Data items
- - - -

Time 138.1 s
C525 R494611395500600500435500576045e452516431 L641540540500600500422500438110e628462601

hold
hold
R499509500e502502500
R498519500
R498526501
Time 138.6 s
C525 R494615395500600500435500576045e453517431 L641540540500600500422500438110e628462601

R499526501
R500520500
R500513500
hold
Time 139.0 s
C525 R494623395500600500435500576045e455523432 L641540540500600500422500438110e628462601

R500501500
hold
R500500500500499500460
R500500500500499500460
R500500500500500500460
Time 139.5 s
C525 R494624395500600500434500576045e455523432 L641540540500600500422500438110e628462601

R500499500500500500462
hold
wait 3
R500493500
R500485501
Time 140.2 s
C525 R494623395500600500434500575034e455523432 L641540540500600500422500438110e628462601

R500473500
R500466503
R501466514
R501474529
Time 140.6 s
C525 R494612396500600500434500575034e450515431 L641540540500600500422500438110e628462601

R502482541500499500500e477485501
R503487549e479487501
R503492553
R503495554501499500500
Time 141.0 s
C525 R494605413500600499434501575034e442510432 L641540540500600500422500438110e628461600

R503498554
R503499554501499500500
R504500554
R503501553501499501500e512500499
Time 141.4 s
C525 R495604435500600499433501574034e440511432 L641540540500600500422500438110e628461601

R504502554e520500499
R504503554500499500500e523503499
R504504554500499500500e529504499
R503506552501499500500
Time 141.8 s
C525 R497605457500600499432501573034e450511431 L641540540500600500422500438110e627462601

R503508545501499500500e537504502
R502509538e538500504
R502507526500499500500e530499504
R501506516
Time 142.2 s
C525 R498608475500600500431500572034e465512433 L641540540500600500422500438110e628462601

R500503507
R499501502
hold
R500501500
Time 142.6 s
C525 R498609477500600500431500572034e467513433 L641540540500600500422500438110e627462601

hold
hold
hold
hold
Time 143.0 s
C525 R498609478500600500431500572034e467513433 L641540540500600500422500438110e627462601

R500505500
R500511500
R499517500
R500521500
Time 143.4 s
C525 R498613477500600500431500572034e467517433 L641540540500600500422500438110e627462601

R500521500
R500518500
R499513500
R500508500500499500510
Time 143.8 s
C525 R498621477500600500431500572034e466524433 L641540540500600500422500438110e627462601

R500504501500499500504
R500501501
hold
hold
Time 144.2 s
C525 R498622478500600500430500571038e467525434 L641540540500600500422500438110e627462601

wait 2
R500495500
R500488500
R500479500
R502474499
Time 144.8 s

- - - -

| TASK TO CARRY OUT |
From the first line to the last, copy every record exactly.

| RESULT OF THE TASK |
Time 138.1 s
C525 R494611395500600500435500576045e452516431 L641540540500600500422500438110e628462601

hold
hold
R499509500e502502500
R498519500
R498526501
Time 138.6 s
C525 R494615395500600500435500576045e453517431 L641540540500600500422500438110e628462601

R499526501
R500520500
R500513500
hold
Time 139.0 s
C525 R494623395500600500435500576045e455523432 L641540540500600500422500438110e628462601

R500501500
hold
R500500500500499500460
R500500500500499500460
R500500500500500500460
Time 139.5 s
C525 R494624395500600500434500576045e455523432 L641540540500600500422500438110e628462601

R500499500500500500462
hold
wait 3
R500493500
R500485501
Time 140.2 s
C525 R494623395500600500434500575034e455523432 L641540540500600500422500438110e628462601

R500473500
R500466503
R501466514
R501474529
Time 140.6 s
C525 R494612396500600500434500575034e450515431 L641540540500600500422500438110e628462601

R502482541500499500500e477485501
R503487549e479487501
R503492553
R503495554501499500500
Time 141.0 s
C525 R494605413500600499434501575034e442510432 L641540540500600500422500438110e628461600

R503498554
R503499554501499500500
R504500554
R503501553501499501500e512500499
Time 141.4 s
C525 R495604435500600499433501574034e440511432 L641540540500600500422500438110e628461601

R504502554e520500499
R504503554500499500500e523503499
R504504554500499500500e529504499
R503506552501499500500
Time 141.8 s
C525 R497605457500600499432501573034e450511431 L641540540500600500422500438110e627462601

R503508545501499500500e537504502
R502509538e538500504
R502507526500499500500e530499504
R501506516
Time 142.2 s
C525 R498608475500600500431500572034e465512433 L641540540500600500422500438110e628462601

R500503507
R499501502
hold
R500501500
Time 142.6 s
C525 R498609477500600500431500572034e467513433 L641540540500600500422500438110e627462601

hold
hold
hold
hold
Time 143.0 s
C525 R498609478500600500431500572034e467513433 L641540540500600500422500438110e627462601

R500505500
R500511500
R499517500
R500521500
Time 143.4 s
C525 R498613477500600500431500572034e467517433 L641540540500600500422500438110e627462601

R500521500
R500518500
R499513500
R500508500500499500510
Time 143.8 s
C525 R498621477500600500431500572034e466524433 L641540540500600500422500438110e627462601

R500504501500499500504
R500501501
hold
hold
Time 144.2 s
C525 R498622478500600500430500571038e467525434 L641540540500600500422500438110e627462601

wait 2
R500495500
R500488500
R500479500
R502474499
Time 144.8 s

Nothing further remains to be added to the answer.